Правда через пару часов пришла с двумя кружками чая и корзинкой печенья. Извинилась, потрепала подругу по спутанным волосам и что-то сбивчиво сказала о том, что нервы сдают, но такое больше не повторится.
Повторилось, уже через три дня. Был выходной, они все собрались за столом и мирно обедали под нудный аккомпанемент телевизора. Когда дело дошло до чая, И Ри выскочила из-за стола и убежала в комнату. Примчалась обратно уже не с пустыми руками — толстым глянцевым каталогом.
— Посмотри, тебе нравится? — девушка сунула под нос Сехуну журнал и загадочно улыбнулась.
— М-м-м, красивое платье, — кивнул он.
— Мне тоже очень понравилось, — оживилась И Ри. — А тебе вот этот костюм очень бы подошёл!
— Возможно, — без энтузиазма согласился парень.
Хани даже жевать перестала, исподлобья глядя на осунувшегося брата. Он до сих пор разрывался между больными родителями и сестрой-инвалидом, пропадал сутками на работе, даже поесть было некогда, не то что побриться, а И Ри грузила его какой-то ерундой.
— Я посмотрела по Интернету, где можно их заказать! Не очень дорого и, самое главное, быстро! — продолжала щебетать девушка, лихорадочно листая каталог.
— И Ри, — неловко кашлянул Сехун. — Мы уже говорили на эту тему.
Невеста нахмурилась и обиженно поджала губы. Хани видела, как её пальцы до побелевших костяшек вцепились в журнал, и почувствовала, что ещё немного и грянет буря.
— И сколько мы ещё будем откладывать нашу свадьбу? — дрогнувшим голосом, спросила девушка.
— Деньги сейчас нужны на лечение, сама понимаешь. Но я заработаю, не переживай…

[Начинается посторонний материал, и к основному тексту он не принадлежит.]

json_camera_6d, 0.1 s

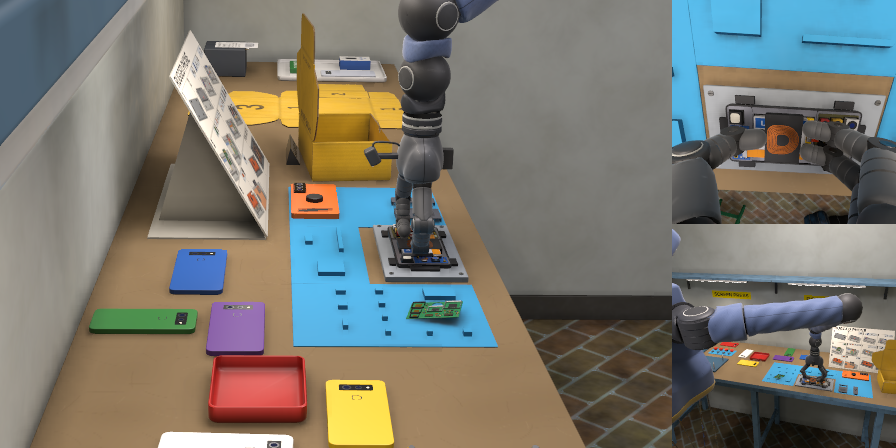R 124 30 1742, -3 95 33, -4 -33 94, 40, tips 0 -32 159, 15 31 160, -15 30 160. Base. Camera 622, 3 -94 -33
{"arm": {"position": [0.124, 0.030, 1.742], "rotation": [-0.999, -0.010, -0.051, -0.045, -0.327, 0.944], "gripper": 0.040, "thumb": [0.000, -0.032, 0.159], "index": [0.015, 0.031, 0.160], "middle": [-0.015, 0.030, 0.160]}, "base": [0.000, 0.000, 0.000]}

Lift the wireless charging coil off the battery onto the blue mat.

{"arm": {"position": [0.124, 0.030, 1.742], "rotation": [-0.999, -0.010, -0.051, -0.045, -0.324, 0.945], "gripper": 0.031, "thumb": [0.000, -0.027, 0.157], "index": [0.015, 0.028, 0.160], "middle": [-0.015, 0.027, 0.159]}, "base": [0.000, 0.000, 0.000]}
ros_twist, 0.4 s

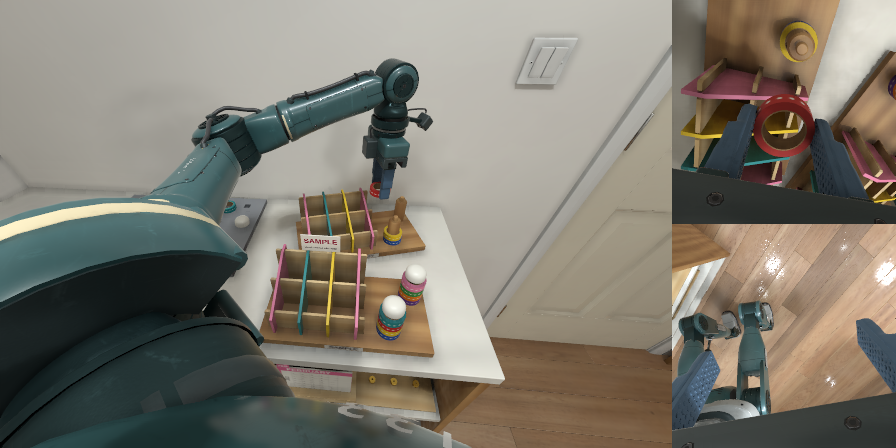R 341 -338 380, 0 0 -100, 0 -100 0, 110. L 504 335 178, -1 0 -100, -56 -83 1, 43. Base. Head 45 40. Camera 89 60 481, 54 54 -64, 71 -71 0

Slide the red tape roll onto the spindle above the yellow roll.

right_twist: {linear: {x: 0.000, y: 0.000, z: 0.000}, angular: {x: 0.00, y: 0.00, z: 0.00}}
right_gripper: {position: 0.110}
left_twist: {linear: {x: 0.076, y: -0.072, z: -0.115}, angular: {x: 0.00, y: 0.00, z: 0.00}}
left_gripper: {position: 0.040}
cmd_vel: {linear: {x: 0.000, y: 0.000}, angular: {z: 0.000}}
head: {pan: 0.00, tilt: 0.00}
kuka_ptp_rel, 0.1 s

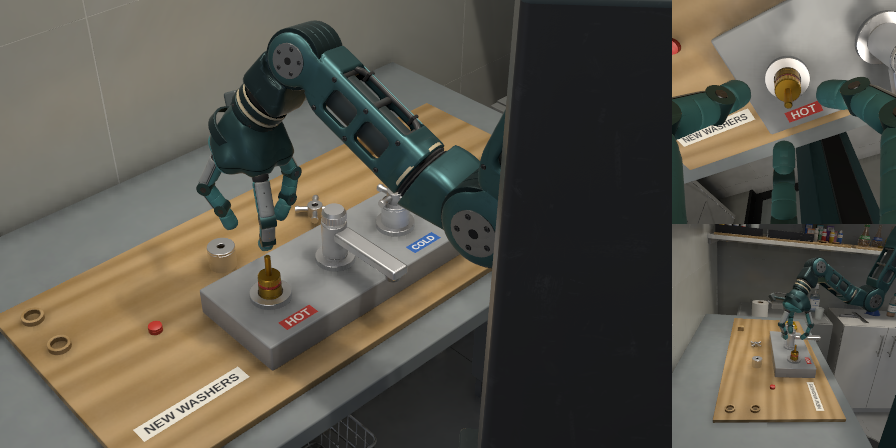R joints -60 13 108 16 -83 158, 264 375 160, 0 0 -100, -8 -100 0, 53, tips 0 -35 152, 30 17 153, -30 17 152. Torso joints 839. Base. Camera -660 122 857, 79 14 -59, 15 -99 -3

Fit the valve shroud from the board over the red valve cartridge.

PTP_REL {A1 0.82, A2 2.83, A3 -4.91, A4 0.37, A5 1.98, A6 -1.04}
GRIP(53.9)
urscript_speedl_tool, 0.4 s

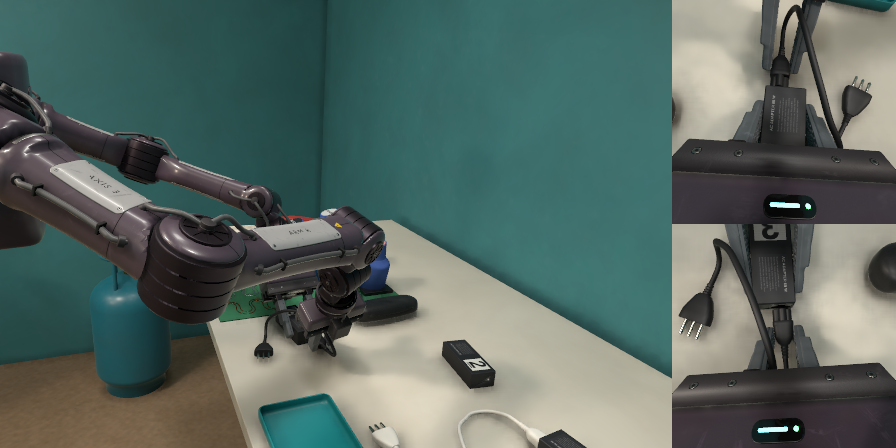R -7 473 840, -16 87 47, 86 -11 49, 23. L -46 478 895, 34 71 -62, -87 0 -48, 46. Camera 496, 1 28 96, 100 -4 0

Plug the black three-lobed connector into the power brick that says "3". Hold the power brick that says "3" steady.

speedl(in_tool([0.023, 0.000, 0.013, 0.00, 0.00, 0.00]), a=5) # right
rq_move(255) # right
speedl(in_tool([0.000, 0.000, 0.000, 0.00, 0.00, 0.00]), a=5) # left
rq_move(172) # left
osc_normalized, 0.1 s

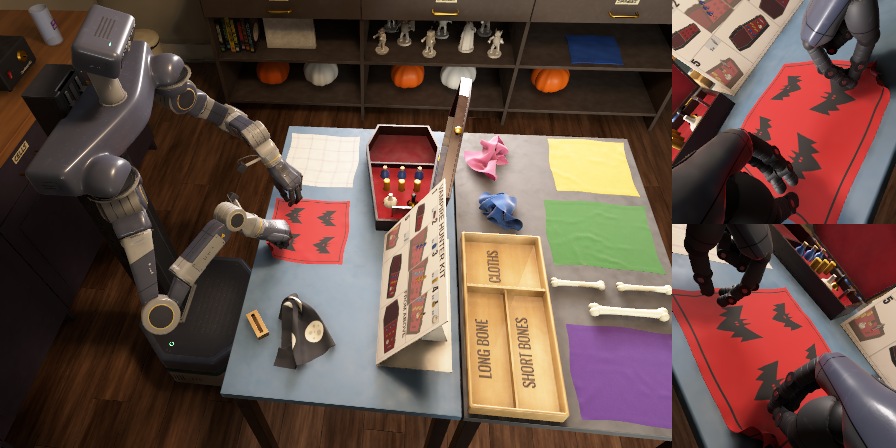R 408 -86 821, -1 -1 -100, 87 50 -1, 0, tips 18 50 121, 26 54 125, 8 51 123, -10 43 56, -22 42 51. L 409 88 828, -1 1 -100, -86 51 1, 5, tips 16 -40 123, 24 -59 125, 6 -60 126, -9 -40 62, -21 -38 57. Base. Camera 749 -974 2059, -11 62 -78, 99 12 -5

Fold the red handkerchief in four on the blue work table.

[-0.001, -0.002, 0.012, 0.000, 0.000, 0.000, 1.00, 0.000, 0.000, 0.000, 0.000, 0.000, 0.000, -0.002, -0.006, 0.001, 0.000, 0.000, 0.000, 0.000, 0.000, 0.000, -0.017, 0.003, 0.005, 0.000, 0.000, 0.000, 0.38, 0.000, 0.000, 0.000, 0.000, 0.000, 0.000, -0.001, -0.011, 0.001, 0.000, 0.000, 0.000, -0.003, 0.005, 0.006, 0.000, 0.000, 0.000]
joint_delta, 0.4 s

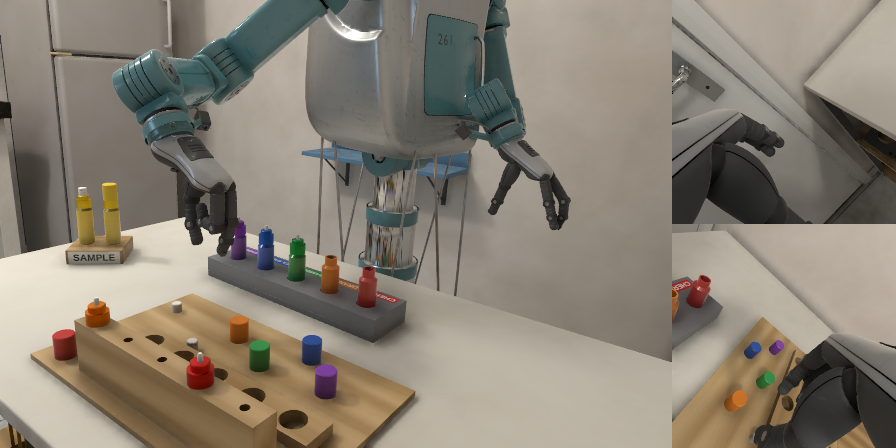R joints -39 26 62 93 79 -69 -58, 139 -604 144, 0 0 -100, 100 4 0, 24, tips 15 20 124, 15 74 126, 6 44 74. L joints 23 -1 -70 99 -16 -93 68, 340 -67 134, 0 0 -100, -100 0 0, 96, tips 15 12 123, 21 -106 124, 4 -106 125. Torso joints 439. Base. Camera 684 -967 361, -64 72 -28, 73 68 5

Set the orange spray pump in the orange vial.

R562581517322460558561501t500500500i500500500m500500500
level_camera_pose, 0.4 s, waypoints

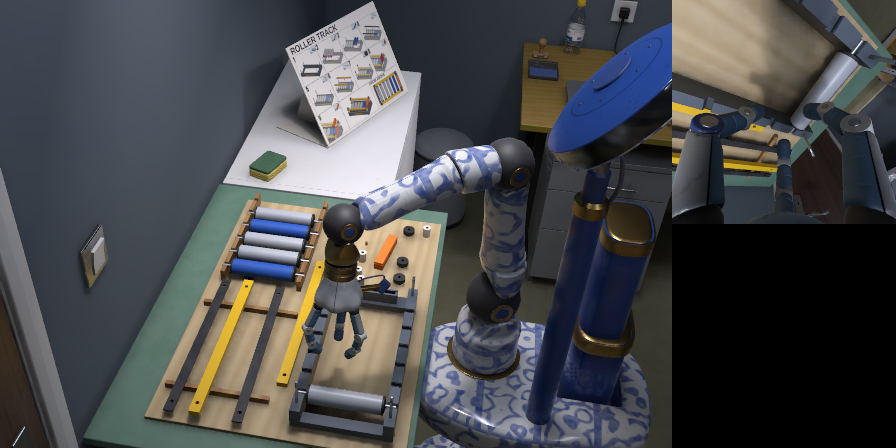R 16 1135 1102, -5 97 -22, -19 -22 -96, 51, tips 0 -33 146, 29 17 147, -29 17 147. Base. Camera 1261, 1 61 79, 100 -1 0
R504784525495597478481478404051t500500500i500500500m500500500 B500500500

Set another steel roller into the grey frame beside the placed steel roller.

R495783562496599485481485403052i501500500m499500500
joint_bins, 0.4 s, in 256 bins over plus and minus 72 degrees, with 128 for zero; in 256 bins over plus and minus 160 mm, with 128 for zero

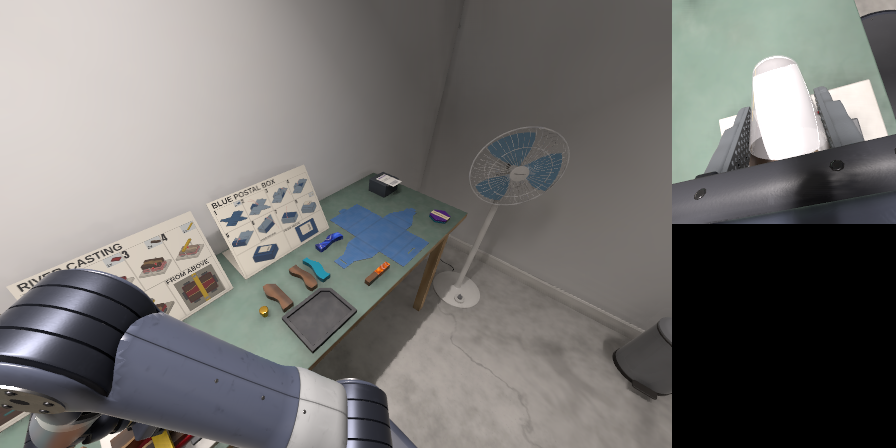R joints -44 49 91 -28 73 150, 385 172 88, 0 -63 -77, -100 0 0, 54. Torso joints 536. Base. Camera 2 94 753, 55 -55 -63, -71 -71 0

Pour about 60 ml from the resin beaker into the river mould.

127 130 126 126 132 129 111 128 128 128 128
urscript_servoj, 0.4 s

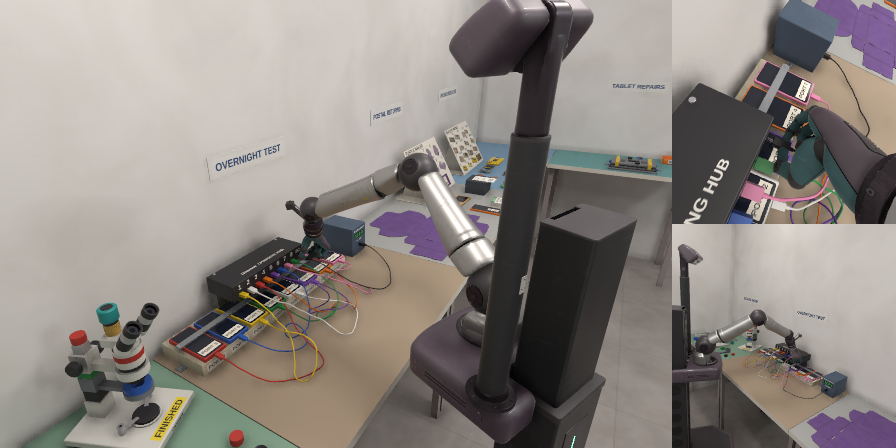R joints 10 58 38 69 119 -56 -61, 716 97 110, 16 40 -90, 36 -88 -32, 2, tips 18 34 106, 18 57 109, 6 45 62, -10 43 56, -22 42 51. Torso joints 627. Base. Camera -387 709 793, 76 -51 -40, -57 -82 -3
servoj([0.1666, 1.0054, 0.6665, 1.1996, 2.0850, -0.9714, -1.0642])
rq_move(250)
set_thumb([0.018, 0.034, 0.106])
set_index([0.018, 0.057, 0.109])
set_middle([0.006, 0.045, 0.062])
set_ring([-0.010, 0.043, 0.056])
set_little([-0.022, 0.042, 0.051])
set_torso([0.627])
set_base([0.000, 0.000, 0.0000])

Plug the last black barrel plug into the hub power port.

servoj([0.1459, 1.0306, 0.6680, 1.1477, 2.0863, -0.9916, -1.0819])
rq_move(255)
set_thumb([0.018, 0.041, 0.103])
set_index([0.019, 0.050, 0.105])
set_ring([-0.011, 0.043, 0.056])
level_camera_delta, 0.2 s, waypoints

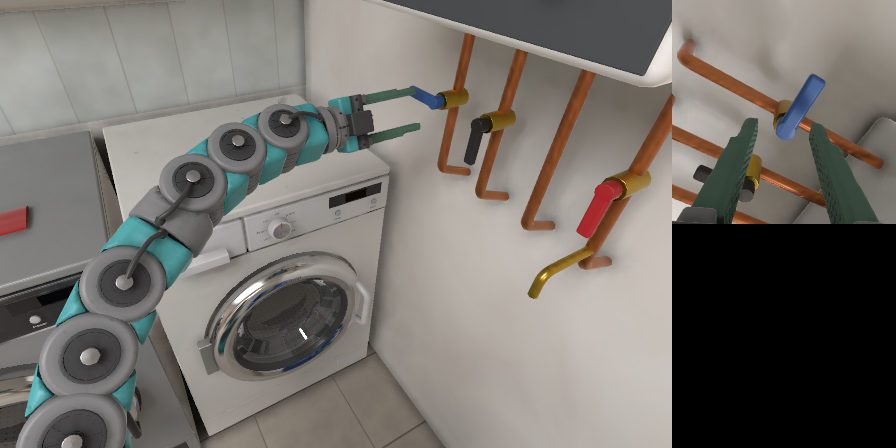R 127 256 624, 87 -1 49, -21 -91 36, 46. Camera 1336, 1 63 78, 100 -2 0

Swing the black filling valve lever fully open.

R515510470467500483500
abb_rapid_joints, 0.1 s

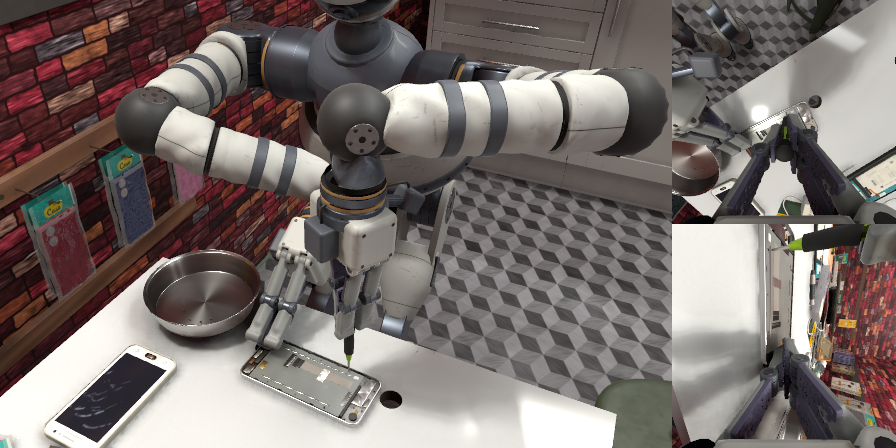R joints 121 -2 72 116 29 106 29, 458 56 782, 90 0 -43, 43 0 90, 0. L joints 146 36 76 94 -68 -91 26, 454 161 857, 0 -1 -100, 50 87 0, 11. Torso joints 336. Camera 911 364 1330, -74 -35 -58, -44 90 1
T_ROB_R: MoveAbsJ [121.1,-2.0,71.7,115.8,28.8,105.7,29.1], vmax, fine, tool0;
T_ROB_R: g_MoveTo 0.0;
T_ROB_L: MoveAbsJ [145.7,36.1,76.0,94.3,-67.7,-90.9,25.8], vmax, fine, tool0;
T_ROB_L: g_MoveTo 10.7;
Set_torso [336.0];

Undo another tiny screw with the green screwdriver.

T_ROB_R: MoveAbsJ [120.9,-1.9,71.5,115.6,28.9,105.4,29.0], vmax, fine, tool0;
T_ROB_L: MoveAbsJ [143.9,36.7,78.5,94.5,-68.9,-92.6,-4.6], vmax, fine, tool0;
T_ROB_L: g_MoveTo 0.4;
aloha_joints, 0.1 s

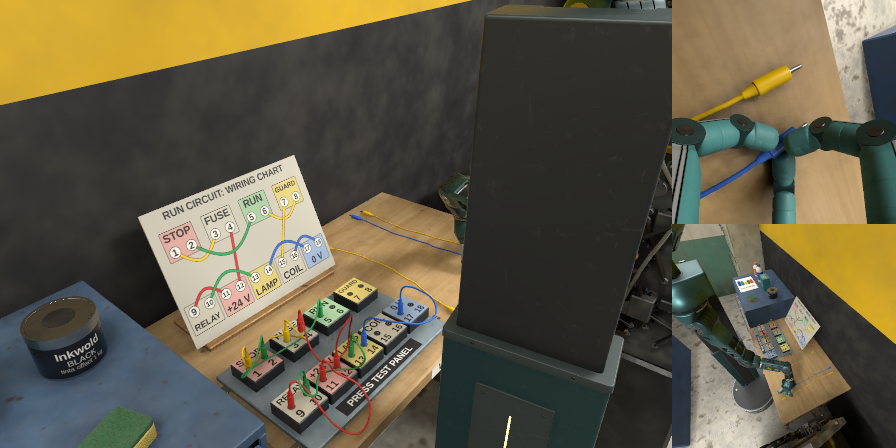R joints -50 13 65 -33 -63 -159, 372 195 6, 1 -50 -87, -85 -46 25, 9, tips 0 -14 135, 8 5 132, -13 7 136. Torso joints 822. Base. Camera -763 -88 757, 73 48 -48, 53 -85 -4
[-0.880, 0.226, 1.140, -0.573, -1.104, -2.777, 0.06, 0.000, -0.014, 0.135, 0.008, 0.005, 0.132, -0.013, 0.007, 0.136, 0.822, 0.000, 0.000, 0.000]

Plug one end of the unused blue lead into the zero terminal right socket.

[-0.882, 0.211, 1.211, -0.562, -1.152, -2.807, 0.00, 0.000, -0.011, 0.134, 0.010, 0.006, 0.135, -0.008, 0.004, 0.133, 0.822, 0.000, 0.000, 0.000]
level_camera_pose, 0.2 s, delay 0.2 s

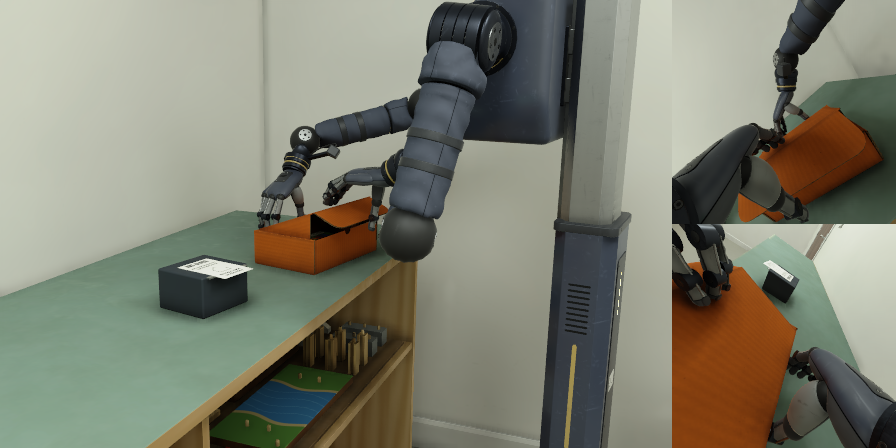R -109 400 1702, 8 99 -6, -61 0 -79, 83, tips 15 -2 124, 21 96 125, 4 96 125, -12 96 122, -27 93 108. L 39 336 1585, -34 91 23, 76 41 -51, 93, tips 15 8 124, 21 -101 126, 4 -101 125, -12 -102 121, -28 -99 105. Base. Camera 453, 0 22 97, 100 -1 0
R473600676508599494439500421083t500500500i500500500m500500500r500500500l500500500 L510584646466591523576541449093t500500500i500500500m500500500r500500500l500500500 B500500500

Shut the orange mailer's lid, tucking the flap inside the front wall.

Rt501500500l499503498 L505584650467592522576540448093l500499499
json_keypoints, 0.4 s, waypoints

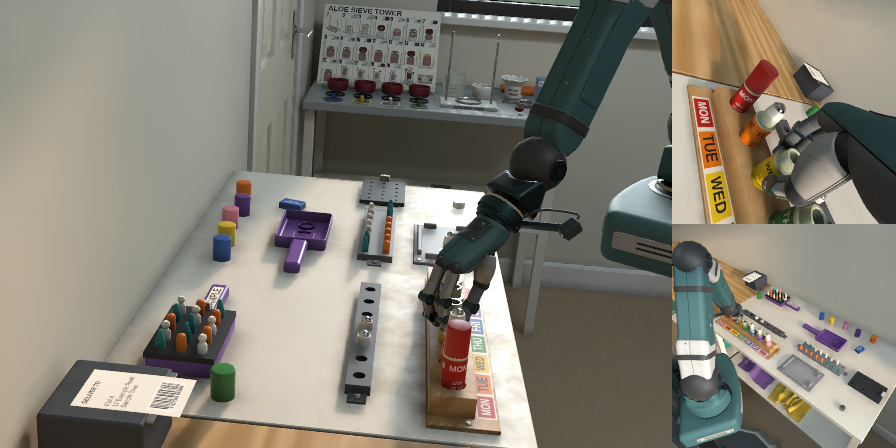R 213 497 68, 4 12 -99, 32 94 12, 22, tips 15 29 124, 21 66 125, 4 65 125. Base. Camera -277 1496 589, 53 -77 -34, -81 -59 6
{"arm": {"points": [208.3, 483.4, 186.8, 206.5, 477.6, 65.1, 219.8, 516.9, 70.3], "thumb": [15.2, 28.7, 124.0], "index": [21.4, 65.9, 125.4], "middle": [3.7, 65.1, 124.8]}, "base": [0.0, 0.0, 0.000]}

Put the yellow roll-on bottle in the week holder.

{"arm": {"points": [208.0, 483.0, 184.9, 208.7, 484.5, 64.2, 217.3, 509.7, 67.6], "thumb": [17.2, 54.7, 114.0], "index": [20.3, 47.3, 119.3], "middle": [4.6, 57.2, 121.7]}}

— Надоело! Ждать чего-то — надоело! — швырнув каталог в угол, воскликнула И Ри. — То у тебя мама болеет, то сестра с горы падает! Почему я должна жертвовать своим будущим из-за них?! Время идёт, Сехун, пора думать о семье и детях! Пойми, ни твоя мама, ни Хани уже не поправятся. А я живая и здоровая! Я хочу замуж!
Сехун нервно сжал кулаки, а Хани почувствовала себя до того гадко, что захотела провалиться сквозь землю. Стало тяжело дышать, сердце забилось быстро-быстро, но И Ри будто не видела, какую боль причиняют её слова.
— Я всё сказала, Сехун! Или я, или они! Хватит! Я достаточно ждала! Я тоже имею право на счастье и твоё внимание! Я устала делить тебя с ними! — надрывалась И Ри.
— Замолчи! — парень ударил кулаком по столу и нервно провёл ладонью по волосам.
— Замолчать? — выдохнула девушка. — Отлично, я так понимаю, выбор ты сделал?
— И Ри…
— Хорошо, оставайся с ними, а я ухожу!
Девушка выскочила из-за стола и, грубо толкнув коляску с Хани, выбежала из кухни. Сехун, что-то крича, бросился следом.
Боясь попасться им на глаза, Хани взяла в руки кружку с остывшим чаем и невидяще уставилась в экран телевизора. Она слышала, как в гостиной что-то со звоном разбилось, слышала удар пощёчины, вопли И Ри и успокаивающий голос Сехуна.